Now – getting to triple net or NNN. Triple net leases place most (and sometimes all) of the operating expenses on the tenant. That means a tenant is paying the price per square foot and all fixed and variable operating expenses. This could include common area maintenance like HVAC, electrical and plumbing, structural repairs, site improvements, Real Estate taxes, property insurance, janitorial fees, and utilities. This list isn’t exhaustive, since each property is unique. 

As a result of this unique mix of expenses, there is rarely a straightforward number on a listing for a triple net property. Usually, the price per square foot is listed with (NNN) noted as well.
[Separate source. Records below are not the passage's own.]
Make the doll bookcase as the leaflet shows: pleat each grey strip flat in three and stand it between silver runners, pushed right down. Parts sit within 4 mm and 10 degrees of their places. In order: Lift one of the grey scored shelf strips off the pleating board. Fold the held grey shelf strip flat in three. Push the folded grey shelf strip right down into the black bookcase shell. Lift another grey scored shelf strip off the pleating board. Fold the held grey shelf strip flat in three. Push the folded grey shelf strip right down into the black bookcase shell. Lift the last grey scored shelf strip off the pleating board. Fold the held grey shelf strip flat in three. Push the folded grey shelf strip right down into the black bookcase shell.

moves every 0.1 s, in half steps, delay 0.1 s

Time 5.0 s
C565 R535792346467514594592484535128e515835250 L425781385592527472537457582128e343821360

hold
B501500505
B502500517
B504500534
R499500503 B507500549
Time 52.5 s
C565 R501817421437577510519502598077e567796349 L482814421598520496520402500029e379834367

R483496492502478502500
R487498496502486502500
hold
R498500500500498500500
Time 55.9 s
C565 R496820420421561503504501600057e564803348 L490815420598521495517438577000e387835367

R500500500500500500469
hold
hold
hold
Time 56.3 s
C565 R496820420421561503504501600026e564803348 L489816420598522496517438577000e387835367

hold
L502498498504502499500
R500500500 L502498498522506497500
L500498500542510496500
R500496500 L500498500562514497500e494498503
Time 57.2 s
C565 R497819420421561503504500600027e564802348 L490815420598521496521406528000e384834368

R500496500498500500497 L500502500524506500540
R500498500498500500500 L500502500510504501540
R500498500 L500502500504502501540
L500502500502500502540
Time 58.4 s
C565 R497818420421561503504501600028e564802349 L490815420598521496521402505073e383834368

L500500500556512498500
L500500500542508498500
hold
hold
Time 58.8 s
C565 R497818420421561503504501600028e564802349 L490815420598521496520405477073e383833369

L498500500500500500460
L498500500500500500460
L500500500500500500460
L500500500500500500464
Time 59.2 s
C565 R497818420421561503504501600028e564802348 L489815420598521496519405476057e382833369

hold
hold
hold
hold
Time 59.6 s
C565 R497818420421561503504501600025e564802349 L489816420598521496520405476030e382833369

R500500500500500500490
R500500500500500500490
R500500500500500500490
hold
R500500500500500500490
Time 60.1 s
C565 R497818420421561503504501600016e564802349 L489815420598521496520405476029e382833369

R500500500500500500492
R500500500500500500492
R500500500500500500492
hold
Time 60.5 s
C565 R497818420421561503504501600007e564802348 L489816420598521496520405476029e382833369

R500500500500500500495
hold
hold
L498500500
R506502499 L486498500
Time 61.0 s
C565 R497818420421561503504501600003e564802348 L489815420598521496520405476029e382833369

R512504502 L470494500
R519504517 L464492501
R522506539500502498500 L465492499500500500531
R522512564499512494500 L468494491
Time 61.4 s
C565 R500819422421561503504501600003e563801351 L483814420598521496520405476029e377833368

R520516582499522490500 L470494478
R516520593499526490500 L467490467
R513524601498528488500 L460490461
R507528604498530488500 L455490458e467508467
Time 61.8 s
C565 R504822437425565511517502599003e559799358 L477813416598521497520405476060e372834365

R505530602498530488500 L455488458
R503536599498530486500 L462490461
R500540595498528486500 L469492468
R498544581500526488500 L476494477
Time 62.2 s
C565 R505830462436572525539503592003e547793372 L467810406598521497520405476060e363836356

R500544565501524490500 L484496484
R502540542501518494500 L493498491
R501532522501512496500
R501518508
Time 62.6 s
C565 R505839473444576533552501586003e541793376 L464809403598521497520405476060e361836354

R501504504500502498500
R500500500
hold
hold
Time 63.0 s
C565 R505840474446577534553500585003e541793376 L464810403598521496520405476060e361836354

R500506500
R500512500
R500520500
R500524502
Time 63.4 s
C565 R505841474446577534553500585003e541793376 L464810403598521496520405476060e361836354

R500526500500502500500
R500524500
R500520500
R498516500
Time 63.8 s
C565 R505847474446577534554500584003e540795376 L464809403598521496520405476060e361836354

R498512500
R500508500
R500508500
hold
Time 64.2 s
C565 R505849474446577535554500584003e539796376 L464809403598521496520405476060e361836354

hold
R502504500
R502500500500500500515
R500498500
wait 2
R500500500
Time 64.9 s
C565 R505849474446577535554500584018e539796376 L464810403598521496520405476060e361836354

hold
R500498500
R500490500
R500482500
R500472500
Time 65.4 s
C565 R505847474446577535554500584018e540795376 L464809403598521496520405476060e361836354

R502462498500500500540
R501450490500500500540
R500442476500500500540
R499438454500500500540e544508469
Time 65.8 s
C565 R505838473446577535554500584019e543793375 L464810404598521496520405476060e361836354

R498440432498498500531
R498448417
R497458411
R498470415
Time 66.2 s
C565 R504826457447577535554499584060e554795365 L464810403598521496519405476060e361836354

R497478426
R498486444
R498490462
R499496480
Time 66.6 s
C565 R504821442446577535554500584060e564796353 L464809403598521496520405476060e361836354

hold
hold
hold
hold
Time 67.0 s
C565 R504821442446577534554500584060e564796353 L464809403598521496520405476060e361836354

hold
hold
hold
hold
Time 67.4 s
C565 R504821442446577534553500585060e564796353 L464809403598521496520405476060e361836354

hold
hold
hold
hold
That would look like “$10/SF (NNN).” 

Why does it matter? 

It is crucial for tenants to account for the additional costs of a triple net lease when budgeting for business expenses. If you simply figure your monthly rent using $10/SF, instead of $10/SF + NNN costs, your monthly rent bill will be larger than you planned for, which eats into the bottom line. For example: $10/SF + NNN. If NNN is $5, that means you pay $15/SF.  

NNN costs are likely to change over the years due to increasing taxes and rising cost of things like maintenance and other building services. Property management budgets for the NNN expense of a property will be using historical and current data. 

At year end, these accounts are reconciled. If the tenant has overpaid, they will be reimbursed; if the tenant has underpaid, management will ask that they make up the difference. People with Contract

Why do landlords use NNN leases?

Why would one office or retail space be advertised as a Gross and another be advertised as NNN? Ultimately, it comes down to who bears the risk of increased expenses. 

A Gross lease places most of the financial risk on the landlord if taxes, insurance or operating expenses for a building go up. A NNN lease means that more of that risk falls on the tenant. Since the landlord has already taken on a great deal of risk by owning the building, a NNN lease helps the landlord minimize their exposure to operating expense increases.

Takeaway

As a tenant, it’s important to understand what kind of lease you are entering into – and how that impacts your business. The tenant and landlord relationship can be beneficial and supportive, especially when it starts out with a clear mutual understanding of the terms of your agreement.

The most crucial thing to track as an owner, potential tenant, property manager, or interested third party, is to understand who is responsible for what operating and capital expenses. These items should be thoroughly reviewed in every lease.